Posted 2005-September-07, 15:04

Here's my understanding of the debate.

We would like to design a good hand evaluation measure.

The idea of such a measure is that you can look at your hand and compute some number. Your partner looks at his hand and computes some number. By combining these two numbers together, without any other information about the hands, we can decide whether we have game, whether we have slam, and so forth with a reasonable degree of accuracy.

Why do we want a hand evaluation measure?

The goal in bridge is to find your best contract. The problem is, you don't have enough bidding space to exactly describe every card to partner. Since I can't just lay my hand on the table and let partner pick a contract, I need to select a (relatively small) amount of data to communicate such that partner can do a reasonably good job.

Isn't this business about computing numbers an oversimplification?

Yes, obviously so. But people have historically used it as a starting point at the table. The first attempt at a hand evaluation system (that I know of) is the milton work point count (4-3-2-1, familiar to most of us) with 26 being enough for game. Once we agree on a basic system, we can start worrying about how to adjust the evaluation when some additional information about length of suits has been communicated as well.
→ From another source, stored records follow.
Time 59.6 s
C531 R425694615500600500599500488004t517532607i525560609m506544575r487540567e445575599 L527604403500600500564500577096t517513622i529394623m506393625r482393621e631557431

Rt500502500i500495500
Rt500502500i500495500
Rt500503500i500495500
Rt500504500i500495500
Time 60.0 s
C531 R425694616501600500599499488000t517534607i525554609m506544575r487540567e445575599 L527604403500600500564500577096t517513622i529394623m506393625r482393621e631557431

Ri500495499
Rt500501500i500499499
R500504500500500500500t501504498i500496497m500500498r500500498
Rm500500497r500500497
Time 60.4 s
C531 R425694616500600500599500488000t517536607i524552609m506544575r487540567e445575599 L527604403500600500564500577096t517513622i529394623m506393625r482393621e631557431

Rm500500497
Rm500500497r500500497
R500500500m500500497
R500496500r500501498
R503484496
So what's the debate about?

Zar has designed a method of hand evaluation which he believes to be good. This method counts as follows:

Start with your standard 4-3-2-1 point count. Add two points for each ace and one for each king (controls). Now add the sum of the lengths of your two longest suits. Now add the difference of your longest suit length and shortest suit length. This gives you the "number" described above.

Zar claims that you should bid game if your number plus your partner's is 52. Thresholds are also given for slam. Of course, like any system that doesn't take into account relative shapes, this is of limited accuracy. Zar has proposed fit/misfit points to adjust for that once the shapes are known.

The following questions are being addressed:

(1) Is Zar's evaluation scheme better than others in the literature? The other schemes include the 4-3-2-1 count, losing trick count, and various others. Zar has run through a very large library of hands, computing for each one the Zar count and comparing its "predicted number of tricks" to the actual number. His data suggests that his method outperforms the competing methods. Tysen mentions that Zar doesn't include the BUM point method (basically a 3-2-1-0.75 scale). He claims that the main reason Zar outperforms other methods is the reweighting of the honors (i.e. aces are underweighted in the 4-3-2-1 scheme and quacks overweighted) and that Zar's method of counting distribution by adding/subtracting suit lengths is actually less accurate than adding points for singletons and voids.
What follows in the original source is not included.